ECLI:NL:OGEAA:2018:196

Gerecht in Eerste Aanleg van Aruba

Datum uitspraak
9 april 2018
Publicatiedatum
17 april 2018
Zaaknummer
AUA201800571
Instantie
Gerecht in Eerste Aanleg van Aruba
Type
Uitspraak
Rechtsgebied
Bestuursrecht
Procedures
  • Eerste aanleg - enkelvoudig
Vindplaatsen
  • Rechtspraak.nl
AI samenvatting door LexboostAutomatisch gegenereerd

Afwijzing verzoek om voorlopige voorziening in bestuursrechtelijke procedure

In deze zaak heeft het Gerecht in Eerste Aanleg van Aruba op 9 april 2018 uitspraak gedaan op een verzoek van een verzoeker, verblijvende in Aruba, gericht tegen de Minister van Justitie en Immigratie. De verzoeker had op 15 augustus 2017 een aanvraag ingediend voor een vergunning tot tijdelijk verblijf om bij een bepaalde werkgever werkzaam te zijn, welke aanvraag op 2 februari 2018 was afgewezen. Hiertegen heeft de verzoeker op 21 februari 2018 bezwaar gemaakt.
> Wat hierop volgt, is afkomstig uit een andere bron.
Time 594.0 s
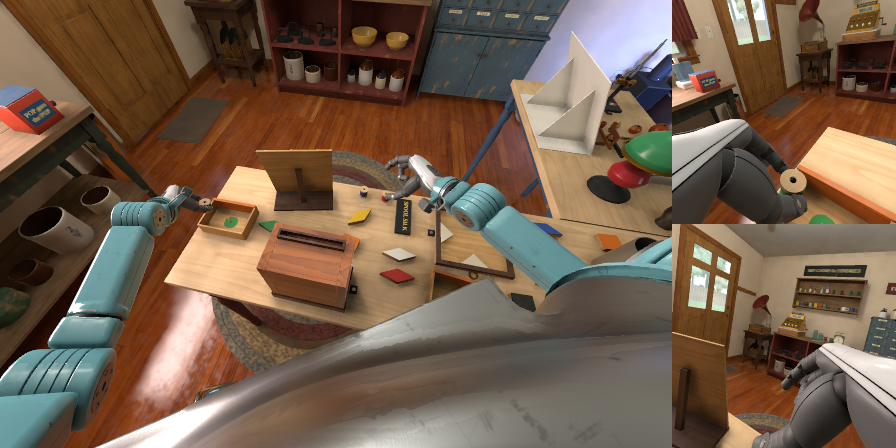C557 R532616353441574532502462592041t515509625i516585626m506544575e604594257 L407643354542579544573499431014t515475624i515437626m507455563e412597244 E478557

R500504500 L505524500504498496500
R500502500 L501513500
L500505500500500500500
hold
Op 2 maart 2018 heeft hij een verzoek ingediend bij het gerecht om een voorlopige voorziening te treffen, zoals bedoeld in artikel 54 van de Landsverordening Administratieve Rechtspraak (LAR).

De behandeling van het verzoek vond plaats op 22 maart 2018, waarbij alleen de gemachtigde van de verweerder aanwezig was. De verzoeker was, ondanks een behoorlijke oproep, niet verschenen. Het gerecht heeft overwogen dat, ingevolge artikel 54 van de LAR, een verzoek om schorsing van de bestreden beschikking kan worden gedaan indien de uitvoering daarvan voor de indiener een onevenredig nadeel met zich zou brengen. Echter, het gerecht heeft vastgesteld dat er geen (voldoende) spoedeisend belang is aangetoond door de verzoeker voor het treffen van een voorlopige voorziening.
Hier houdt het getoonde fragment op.